Problem is, regulations have changed since the '40s, gotten tighter, more numerous. Like a private citizen doing a remodel, if they go in to add to or change the electrical system, they have to bring stuff up to the current code. In new hookups, PG&E has to go in and verify that the installation meets code before they can provide service. When PG&E has to do a distribution system rebuild, they then have to go around and turn all those customers back on individually. If they supply gas to a house, and reconnect their new service and don't make sure that the customer side is up to code and the house explodes, guess who is held responsible? If new regulations state that the electric service must be a certain number of feet away from the gas meter, it's not PG&E's responsibility to make the necessary code-driven changes on the customer side. In this nanny-state, litiginous environment, PG&E's only recourse would be to refuse to reconnect the customer rather than face the liability.
My point: shareholders should be punished before customers. PG&E is a monopoly. Customers cannot choose another gas or electric company. Therefore, since the company committed felonies and violated other rules, the company should pay, not the customers.
As I posted above, the people who committed the felonies and violations should go to prison. To hell with this “fine” bullshit.

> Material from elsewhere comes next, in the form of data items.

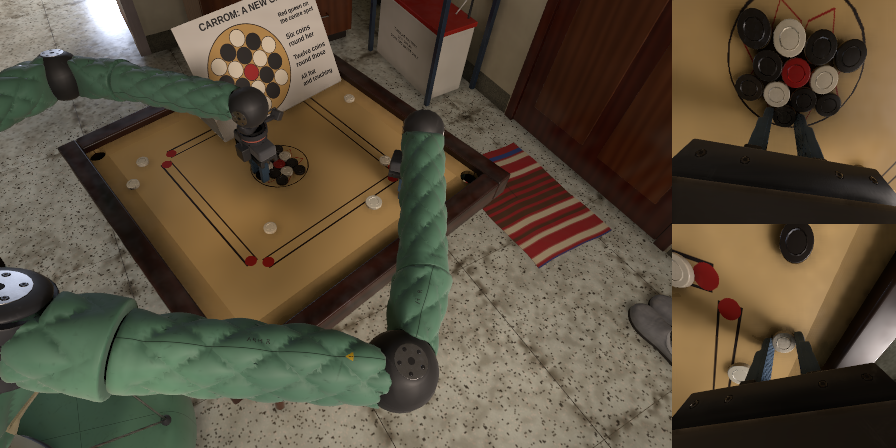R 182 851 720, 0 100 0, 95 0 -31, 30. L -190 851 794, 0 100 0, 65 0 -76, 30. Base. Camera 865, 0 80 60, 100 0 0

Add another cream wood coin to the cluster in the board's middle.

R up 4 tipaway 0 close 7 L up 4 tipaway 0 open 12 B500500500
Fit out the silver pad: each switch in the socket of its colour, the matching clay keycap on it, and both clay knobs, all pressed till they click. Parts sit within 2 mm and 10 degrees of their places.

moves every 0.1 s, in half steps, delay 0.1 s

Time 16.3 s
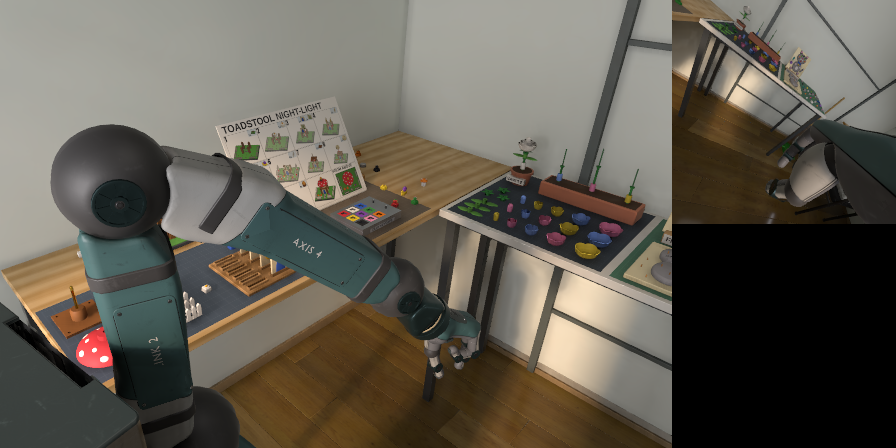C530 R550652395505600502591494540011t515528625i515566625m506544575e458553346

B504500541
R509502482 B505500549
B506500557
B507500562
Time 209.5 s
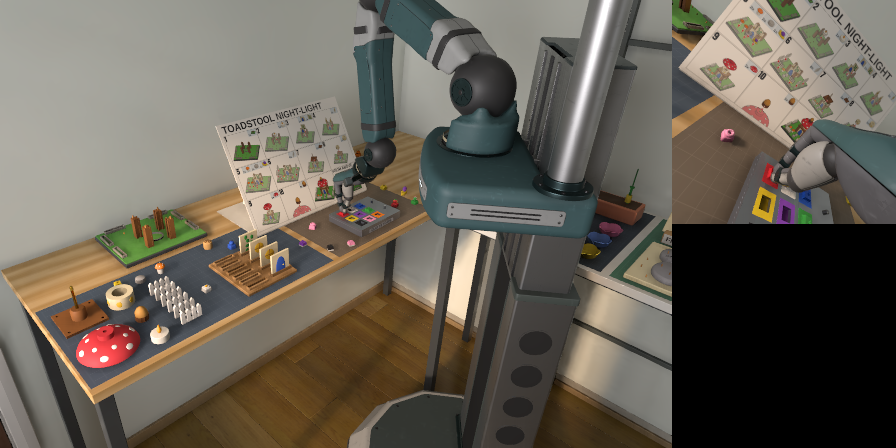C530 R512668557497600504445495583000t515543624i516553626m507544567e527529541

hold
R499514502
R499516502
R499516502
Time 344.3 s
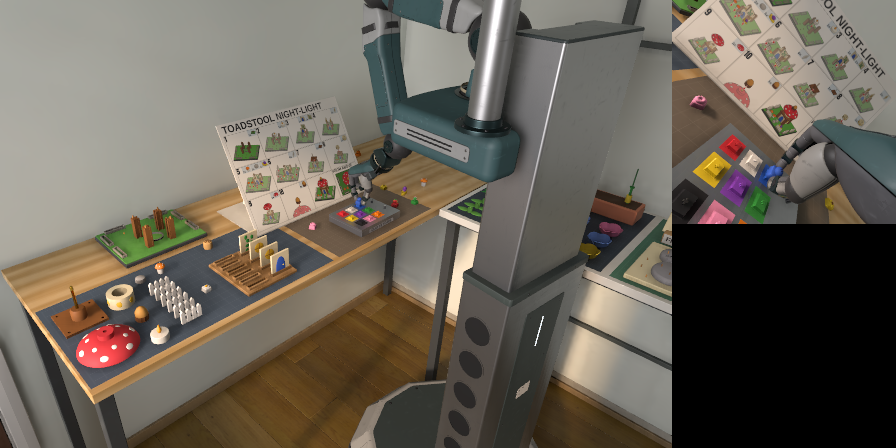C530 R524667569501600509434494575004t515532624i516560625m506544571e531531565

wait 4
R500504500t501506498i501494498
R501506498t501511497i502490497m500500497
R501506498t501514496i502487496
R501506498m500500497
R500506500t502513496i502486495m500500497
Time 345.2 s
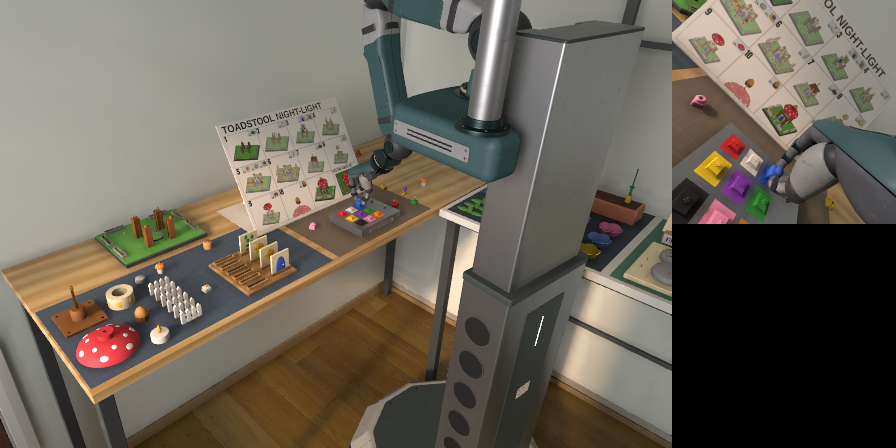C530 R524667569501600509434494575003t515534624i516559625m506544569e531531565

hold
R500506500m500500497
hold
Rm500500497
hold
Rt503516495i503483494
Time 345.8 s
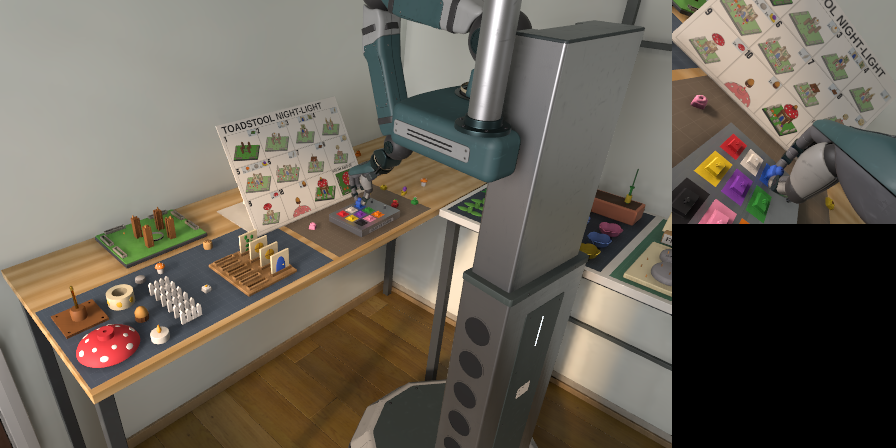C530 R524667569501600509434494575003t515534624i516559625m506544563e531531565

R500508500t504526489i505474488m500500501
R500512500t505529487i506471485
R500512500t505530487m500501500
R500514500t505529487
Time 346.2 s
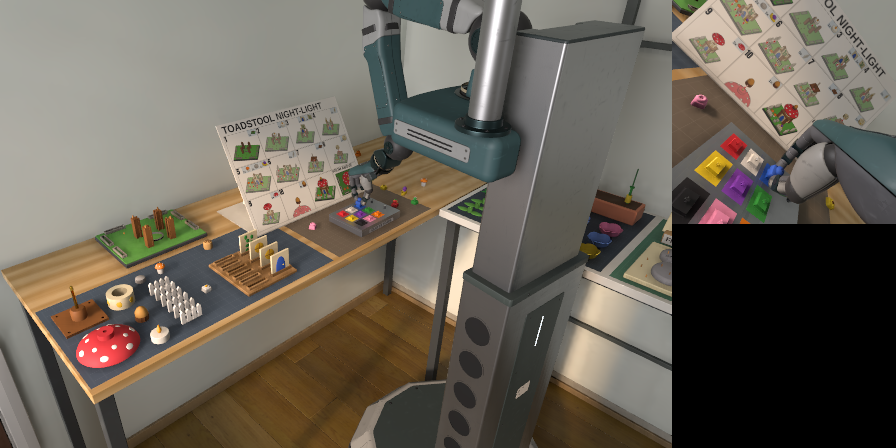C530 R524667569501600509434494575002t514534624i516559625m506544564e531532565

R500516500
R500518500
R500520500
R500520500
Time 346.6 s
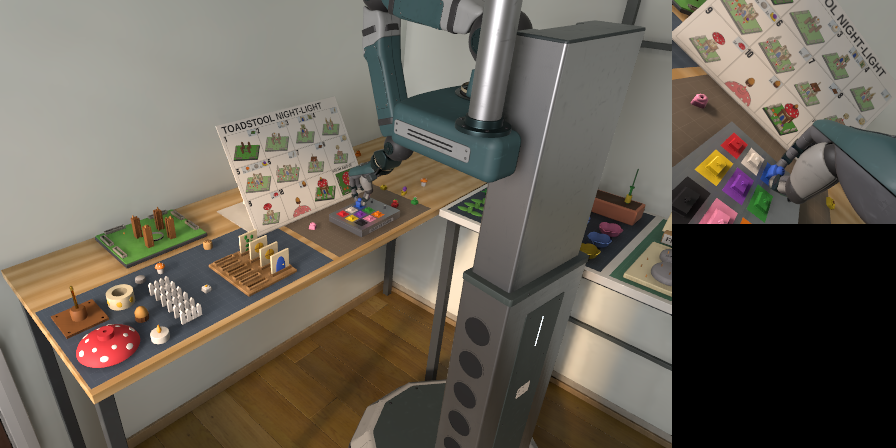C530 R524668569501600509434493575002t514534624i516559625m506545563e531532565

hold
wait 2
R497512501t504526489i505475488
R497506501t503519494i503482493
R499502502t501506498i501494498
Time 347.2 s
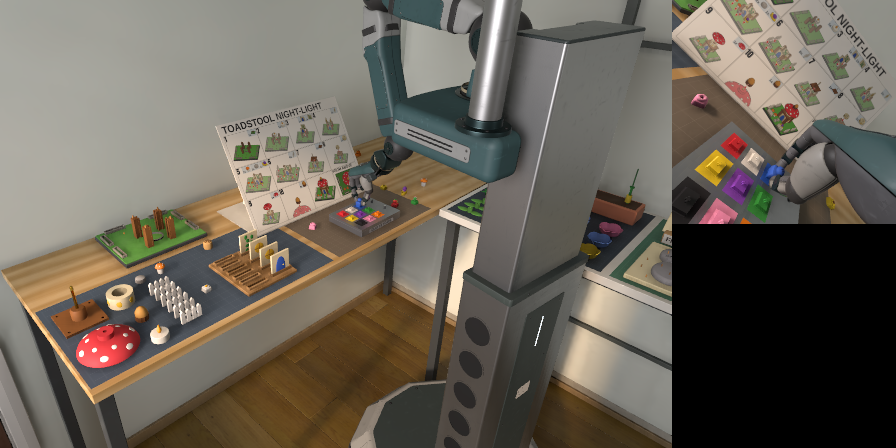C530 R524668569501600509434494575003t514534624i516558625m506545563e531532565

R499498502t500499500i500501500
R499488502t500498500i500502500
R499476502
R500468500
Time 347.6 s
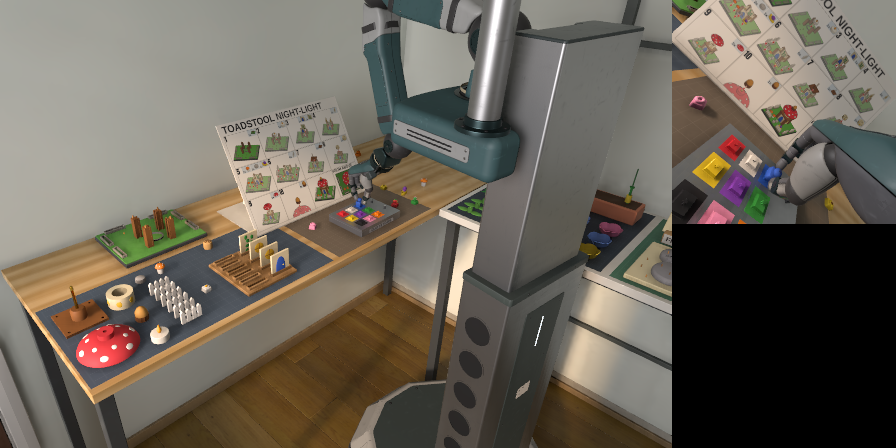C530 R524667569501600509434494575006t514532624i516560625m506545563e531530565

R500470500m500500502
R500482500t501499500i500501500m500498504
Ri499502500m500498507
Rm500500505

That, IMHO, provides no punishment.
Yes but shareholders shouldn’t be punished either, they had no knowledge or actual control of this .... the actual criminals within the company who did the bad stuff are the ones who need to be punished.
What did PG&E know and when did they know it?
He had a choice and made the wrong one.
“Problem is, regulations have changed since the ‘40s, gotten tighter, more numerous. “
Sure, I am a registered PE in the State of California, and I understand what you’ve said. It isn’t that these changes weren’t needed, it’s two things: 1). They did a survey, of these needs, but they were not communicated to the homeowners in a timely fashion so as to facilitate and mitigate the individual situations the changes were going to cause. In my case, if I had allowed them to move my meter, it would have been in violation of local fire codes relating to egress, but seemingly, that was not taken into consideration by PG&E. And because I am an engineer (and I happened by chance to show up when they were actually working on our home), I was able to meet with the PG&E inspector on-site and craft an alternative that met both needs. But initially, it didn’t look like they were going to listen until I threatened to have the job red tagged by the FD. There are a lot of older retired people in Carmel who found themselves in an unnecessary bind both because of the way PG&E approached the problem and the fact that the City Engineer was not on top of what was going on. 2) It goes to PG&E’s mindset that they only reacted across the state in the aftermath of of San Bruno when they should have been reviewing areas proactively for years to avoid any San Brunos.
At the end of the day, public utilities are only a small step removed from the government in the manner in which they deal with their customers. If you doubt that, try opting out from your smart meter.
Put that corporation in prison! It can occupy the cell next to Enron.